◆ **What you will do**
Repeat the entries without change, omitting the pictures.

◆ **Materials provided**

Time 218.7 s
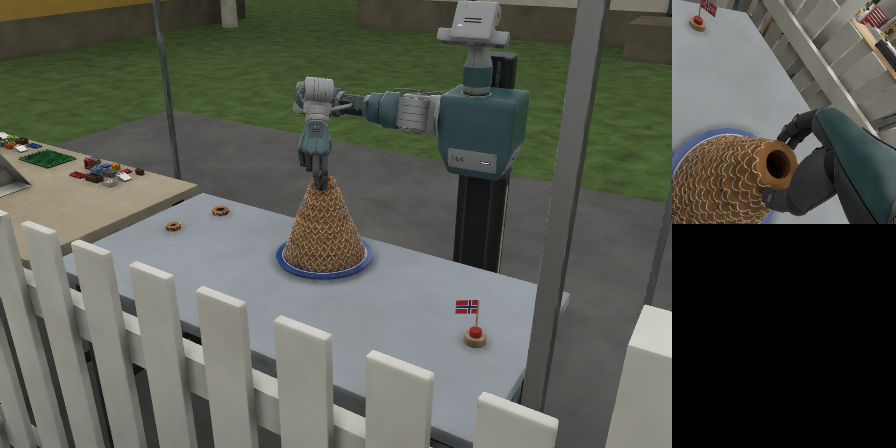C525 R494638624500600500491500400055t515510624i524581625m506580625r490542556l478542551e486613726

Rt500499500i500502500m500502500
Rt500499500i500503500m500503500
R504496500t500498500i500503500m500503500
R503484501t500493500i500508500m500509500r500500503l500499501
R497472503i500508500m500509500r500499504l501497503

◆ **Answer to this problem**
Time 218.7 s
C525 R494638624500600500491500400055t515510624i524581625m506580625r490542556l478542551e486613726

Rt500499500i500502500m500502500
Rt500499500i500503500m500503500
R504496500t500498500i500503500m500503500
R503484501t500493500i500508500m500509500r500500503l500499501
R497472503i500508500m500509500r500499504l501497503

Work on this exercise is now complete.